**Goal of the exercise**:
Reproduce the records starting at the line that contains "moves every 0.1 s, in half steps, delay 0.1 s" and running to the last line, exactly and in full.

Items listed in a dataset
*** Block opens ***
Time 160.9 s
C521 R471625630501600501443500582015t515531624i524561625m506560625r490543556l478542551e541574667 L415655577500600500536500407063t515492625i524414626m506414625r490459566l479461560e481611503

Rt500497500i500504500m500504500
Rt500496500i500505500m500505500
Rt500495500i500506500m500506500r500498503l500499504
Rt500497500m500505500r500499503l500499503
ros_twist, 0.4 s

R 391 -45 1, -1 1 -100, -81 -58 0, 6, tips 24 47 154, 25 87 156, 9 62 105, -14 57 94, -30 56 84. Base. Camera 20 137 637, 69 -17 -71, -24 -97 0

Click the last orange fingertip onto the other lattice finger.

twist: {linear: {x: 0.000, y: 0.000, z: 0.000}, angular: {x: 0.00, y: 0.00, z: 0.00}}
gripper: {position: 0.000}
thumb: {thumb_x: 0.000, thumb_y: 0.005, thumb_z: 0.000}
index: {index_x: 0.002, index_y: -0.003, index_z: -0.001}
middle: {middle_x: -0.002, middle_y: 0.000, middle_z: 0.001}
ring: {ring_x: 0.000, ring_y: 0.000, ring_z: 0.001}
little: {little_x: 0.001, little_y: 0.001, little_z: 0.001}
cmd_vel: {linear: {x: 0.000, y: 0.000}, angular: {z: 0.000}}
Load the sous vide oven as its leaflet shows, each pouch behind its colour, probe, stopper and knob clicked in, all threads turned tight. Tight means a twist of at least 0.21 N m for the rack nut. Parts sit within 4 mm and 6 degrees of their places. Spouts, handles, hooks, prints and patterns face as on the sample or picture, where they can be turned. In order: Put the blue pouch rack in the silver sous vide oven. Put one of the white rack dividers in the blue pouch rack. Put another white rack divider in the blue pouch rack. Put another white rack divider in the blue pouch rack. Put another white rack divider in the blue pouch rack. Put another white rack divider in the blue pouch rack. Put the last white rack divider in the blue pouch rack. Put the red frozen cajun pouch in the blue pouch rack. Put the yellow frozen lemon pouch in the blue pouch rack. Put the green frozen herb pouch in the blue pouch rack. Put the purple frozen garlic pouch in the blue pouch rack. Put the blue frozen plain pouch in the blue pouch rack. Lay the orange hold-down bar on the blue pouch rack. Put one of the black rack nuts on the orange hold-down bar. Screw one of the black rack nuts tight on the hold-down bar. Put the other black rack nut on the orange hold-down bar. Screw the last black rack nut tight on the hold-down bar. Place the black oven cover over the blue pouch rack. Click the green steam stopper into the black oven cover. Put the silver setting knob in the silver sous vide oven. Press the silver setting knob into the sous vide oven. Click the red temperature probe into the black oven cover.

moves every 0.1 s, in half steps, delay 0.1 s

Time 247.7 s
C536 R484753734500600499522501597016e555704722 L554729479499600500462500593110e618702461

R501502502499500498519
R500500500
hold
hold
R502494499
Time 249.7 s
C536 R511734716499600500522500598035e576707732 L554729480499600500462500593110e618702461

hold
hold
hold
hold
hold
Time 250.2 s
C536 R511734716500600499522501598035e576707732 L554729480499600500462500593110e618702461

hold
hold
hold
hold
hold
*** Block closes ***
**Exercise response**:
moves every 0.1 s, in half steps, delay 0.1 s

Time 247.7 s
C536 R484753734500600499522501597016e555704722 L554729479499600500462500593110e618702461

R501502502499500498519
R500500500
hold
hold
R502494499
Time 249.7 s
C536 R511734716499600500522500598035e576707732 L554729480499600500462500593110e618702461

hold
hold
hold
hold
hold
Time 250.2 s
C536 R511734716500600499522501598035e576707732 L554729480499600500462500593110e618702461

hold
hold
hold
hold
hold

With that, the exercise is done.